Trois fois primé au Festival de Deauville mais, victime d’une programmation en pleine crise de la Covid-19, The Nest, de Sean Durkin, débarque en premier exclusivité sur Canal +. L’occasion de retrouver Jude Law au sommet de son art dans une critique de la société libérale.
Diffusion : mardi 9, 21h10 sur Canal +
Dans les années 1980, Rory, un ancien courtier devenu un ambitieux entrepreneur, convainc Allison, son épouse américaine, et leurs deux enfants de quitter le confort d’une banlieue cossue des États-Unis pour s’installer en Angleterre, son pays de naissance.
Persuadé d’y faire fortune, Rory loue un vieux manoir en pleine campagne où sa femme pourra continuer à monter à cheval. Mais l’espoir d’un lucratif nouveau départ s’évanouit rapidement et l’isolement fissure peu à peu l’équilibre familial.
Supporté par une mise en scène splendide, ce thriller d’atmosphère est un portrait cruel d’une société libérale où, derrière l’image glamour, le mythe de la réussite, on découvre un parfum de désillusion et de névroses. L’occasion pour Jude Law de signer une composition parfaire d’un « winner » de la finance, un père et mari attentionné, qui voit sa vie lui échapper. Pour le comédien, ce film était le moyen de revenir en pleine lumière. De fait, après avoir été révélé par son rôle de play-boy cynique dans Le Talentueux M. Ripley, si Jude Law a beaucoup tourné, il n’a pas toujours trouvé les rôles à sa mesure ni misé sur les bons chevaux.

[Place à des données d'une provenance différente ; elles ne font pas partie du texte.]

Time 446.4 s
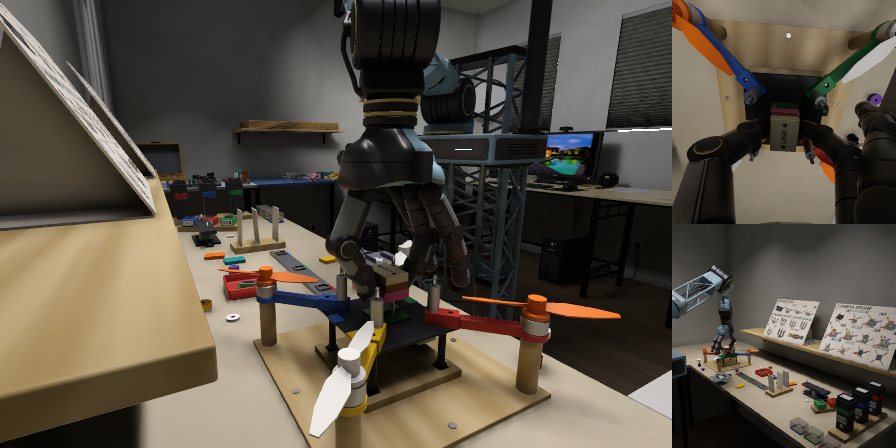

Ainsi on l’a vu à l’affiche de deux films de Scorcese qui ne sont pas les meilleurs de sa filmographie et ne vont pas cartonner : Aviator et Hugo Cabret. Et quand il a tourné avec David Cronenberg dans eXistenZ ou avec le grand Terry Gillian dans L’Imaginarium du Dr Parnassus, ce sont des bides. Entre autres.
Mais l’acteur a de la ressource et le prouve dans ce film où il campe un hâbleur pathétique face à sa femme, jouée par Carrie Coon, parfaite dans la peau de cette mère qui sombre et se réfugie dans sa passion pour les chevaux. De fait, Jude Law mérite mieux que de jouer le mannequin pour les pubs Dior, comme il le fit entre 2008 et 2012, sans doute pour compenser des succès moindres sur grand écran.
Interrogé dans les colonnes de L’Obs, il reconnaît que l’âge va peut-être lui ouvrir de nouvelles portes : « Or vieillir, prendre de la bouteille, stimule davantage l’imaginaire des cinéastes et des auteurs. On ne vient plus vous chercher pour être juste beau et attirant : les personnages qu’on vous propose importent plus que votre apparence. » Magnifique et émouvant, The Nest sera peut-être, avec le recul, un film-charnière dans la carrière du héros de la série de Paolo Sorrentino, The Young Pope qui marquait son retour en grâce de l’artiste.